Due innovazioni processuali di carattere generale: l'udienza con collegamento a distanza e deposito di note scritte a sostituzione dell'udienza
Brevissimi cenni meritano infine le novità dedicate alla possibilità di svolgere l'udienza mediante collegamento audiovisivo a distanza e la possibilità di sostituire l'udienza mediante deposito di note scritte. Nel Libro I, Titolo IV rubricato "Degli atti processuali" sono stati infatti inseriti gli artt. 127-bis e 127-ter c.p.c. che hanno reso strutturale la possibilità di svolgere l'udienza attraverso forme alternative alla consueta partecipazione in presenza.
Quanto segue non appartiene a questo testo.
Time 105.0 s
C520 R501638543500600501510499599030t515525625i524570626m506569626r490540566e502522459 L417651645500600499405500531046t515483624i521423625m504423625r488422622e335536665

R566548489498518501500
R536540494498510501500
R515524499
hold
L'art. 127-bis c.p.c. prevede infatti che il magistrato può optare per l'udienza da remoto mediante collegamenti audiovisivi, qualora non debbano intervenire soggetti diversi dai difensori, dalle parti, dal pubblico ministero e dagli ausiliari del giudice. Tale previsione di carattere generale, calata nel rito del lavoro, comporta che l'unica udienza per cui sia precluso lo svolgimento in videoconferenza sia quella in cui è prevista l'escussione dei testimoni. Quanto all'udienza di trattazione scritta, l'art. 127-ter c.p.c. ammette generalmente la possibilità di sostituire l'udienza in presenza mediante lo scambio di note scritte contenente le sole istanze e le conclusioni. La norma prescrive inoltre tale modalità qualora «ne fanno richiesta tutte le parti costituite». A tale ultimo proposito, è infatti da segnalare che il dato testuale della norma sembra suggerire che, in presenza di un'istanza congiunta, il giudice sia tenuto a disporre la trattazione scritta, escludendone il carattere discrezionale. In relazione a questi aspetti, va comunque rilevato che il ricorso alle innovazioni non solo tecnologiche nel rito del lavoro deve pur sempre tener conto delle peculiarità che lo contraddistinguono rispetto al processo di cognizione ordinario. Trattandosi di un procedimento che inizia con un tentativo obbligatorio di conciliazione e si fonda sulla oralità della trattazione, si ritiene che, quantomeno per le materie lavoristiche, la comparizione innanzi al giudice con tutte le sfumature che solo un'udienza in presenza può riservare sia scelta ancora preferibile rispetto a modalità più tecnologiche ma, forse, talvolta meno efficaci.